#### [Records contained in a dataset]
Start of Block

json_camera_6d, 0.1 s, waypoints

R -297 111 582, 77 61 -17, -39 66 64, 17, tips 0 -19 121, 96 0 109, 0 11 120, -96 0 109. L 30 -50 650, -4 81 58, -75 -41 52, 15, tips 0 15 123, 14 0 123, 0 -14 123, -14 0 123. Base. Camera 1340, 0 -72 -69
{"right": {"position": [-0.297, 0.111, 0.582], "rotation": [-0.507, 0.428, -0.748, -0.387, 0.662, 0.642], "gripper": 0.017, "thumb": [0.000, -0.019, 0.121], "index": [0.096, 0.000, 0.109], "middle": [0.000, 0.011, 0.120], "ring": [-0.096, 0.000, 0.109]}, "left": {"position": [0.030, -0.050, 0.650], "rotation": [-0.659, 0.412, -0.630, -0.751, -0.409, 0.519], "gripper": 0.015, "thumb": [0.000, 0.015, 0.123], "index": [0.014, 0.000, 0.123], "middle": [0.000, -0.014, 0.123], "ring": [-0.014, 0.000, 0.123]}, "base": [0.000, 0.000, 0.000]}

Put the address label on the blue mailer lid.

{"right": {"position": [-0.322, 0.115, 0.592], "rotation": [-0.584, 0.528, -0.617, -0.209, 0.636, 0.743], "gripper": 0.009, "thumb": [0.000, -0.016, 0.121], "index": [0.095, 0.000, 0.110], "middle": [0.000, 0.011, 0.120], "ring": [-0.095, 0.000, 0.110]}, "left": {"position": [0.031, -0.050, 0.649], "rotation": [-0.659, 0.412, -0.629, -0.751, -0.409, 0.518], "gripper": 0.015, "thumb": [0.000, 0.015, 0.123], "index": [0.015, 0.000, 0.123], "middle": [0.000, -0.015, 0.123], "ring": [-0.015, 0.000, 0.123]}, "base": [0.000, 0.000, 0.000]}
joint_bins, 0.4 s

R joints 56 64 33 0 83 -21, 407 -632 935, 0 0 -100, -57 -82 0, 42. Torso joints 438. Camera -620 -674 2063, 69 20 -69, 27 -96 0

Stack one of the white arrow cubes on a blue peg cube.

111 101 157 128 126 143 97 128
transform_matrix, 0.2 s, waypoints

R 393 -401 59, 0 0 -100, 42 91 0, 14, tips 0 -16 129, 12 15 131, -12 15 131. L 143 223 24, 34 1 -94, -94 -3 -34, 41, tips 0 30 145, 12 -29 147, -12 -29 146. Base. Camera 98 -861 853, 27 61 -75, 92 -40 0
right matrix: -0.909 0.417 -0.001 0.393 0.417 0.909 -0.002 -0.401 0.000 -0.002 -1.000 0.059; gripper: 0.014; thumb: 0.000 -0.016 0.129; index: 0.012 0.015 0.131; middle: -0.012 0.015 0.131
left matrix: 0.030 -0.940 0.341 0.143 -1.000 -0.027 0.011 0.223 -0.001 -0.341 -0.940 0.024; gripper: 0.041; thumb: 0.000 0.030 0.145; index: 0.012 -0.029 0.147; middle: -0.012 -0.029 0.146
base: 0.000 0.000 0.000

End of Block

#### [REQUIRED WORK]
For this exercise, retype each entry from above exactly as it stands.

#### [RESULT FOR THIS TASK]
json_camera_6d, 0.1 s, waypoints

R -297 111 582, 77 61 -17, -39 66 64, 17, tips 0 -19 121, 96 0 109, 0 11 120, -96 0 109. L 30 -50 650, -4 81 58, -75 -41 52, 15, tips 0 15 123, 14 0 123, 0 -14 123, -14 0 123. Base. Camera 1340, 0 -72 -69
{"right": {"position": [-0.297, 0.111, 0.582], "rotation": [-0.507, 0.428, -0.748, -0.387, 0.662, 0.642], "gripper": 0.017, "thumb": [0.000, -0.019, 0.121], "index": [0.096, 0.000, 0.109], "middle": [0.000, 0.011, 0.120], "ring": [-0.096, 0.000, 0.109]}, "left": {"position": [0.030, -0.050, 0.650], "rotation": [-0.659, 0.412, -0.630, -0.751, -0.409, 0.519], "gripper": 0.015, "thumb": [0.000, 0.015, 0.123], "index": [0.014, 0.000, 0.123], "middle": [0.000, -0.014, 0.123], "ring": [-0.014, 0.000, 0.123]}, "base": [0.000, 0.000, 0.000]}

Put the address label on the blue mailer lid.

{"right": {"position": [-0.322, 0.115, 0.592], "rotation": [-0.584, 0.528, -0.617, -0.209, 0.636, 0.743], "gripper": 0.009, "thumb": [0.000, -0.016, 0.121], "index": [0.095, 0.000, 0.110], "middle": [0.000, 0.011, 0.120], "ring": [-0.095, 0.000, 0.110]}, "left": {"position": [0.031, -0.050, 0.649], "rotation": [-0.659, 0.412, -0.629, -0.751, -0.409, 0.518], "gripper": 0.015, "thumb": [0.000, 0.015, 0.123], "index": [0.015, 0.000, 0.123], "middle": [0.000, -0.015, 0.123], "ring": [-0.015, 0.000, 0.123]}, "base": [0.000, 0.000, 0.000]}
joint_bins, 0.4 s

R joints 56 64 33 0 83 -21, 407 -632 935, 0 0 -100, -57 -82 0, 42. Torso joints 438. Camera -620 -674 2063, 69 20 -69, 27 -96 0

Stack one of the white arrow cubes on a blue peg cube.

111 101 157 128 126 143 97 128
transform_matrix, 0.2 s, waypoints

R 393 -401 59, 0 0 -100, 42 91 0, 14, tips 0 -16 129, 12 15 131, -12 15 131. L 143 223 24, 34 1 -94, -94 -3 -34, 41, tips 0 30 145, 12 -29 147, -12 -29 146. Base. Camera 98 -861 853, 27 61 -75, 92 -40 0
right matrix: -0.909 0.417 -0.001 0.393 0.417 0.909 -0.002 -0.401 0.000 -0.002 -1.000 0.059; gripper: 0.014; thumb: 0.000 -0.016 0.129; index: 0.012 0.015 0.131; middle: -0.012 0.015 0.131
left matrix: 0.030 -0.940 0.341 0.143 -1.000 -0.027 0.011 0.223 -0.001 -0.341 -0.940 0.024; gripper: 0.041; thumb: 0.000 0.030 0.145; index: 0.012 -0.029 0.147; middle: -0.012 -0.029 0.146
base: 0.000 0.000 0.000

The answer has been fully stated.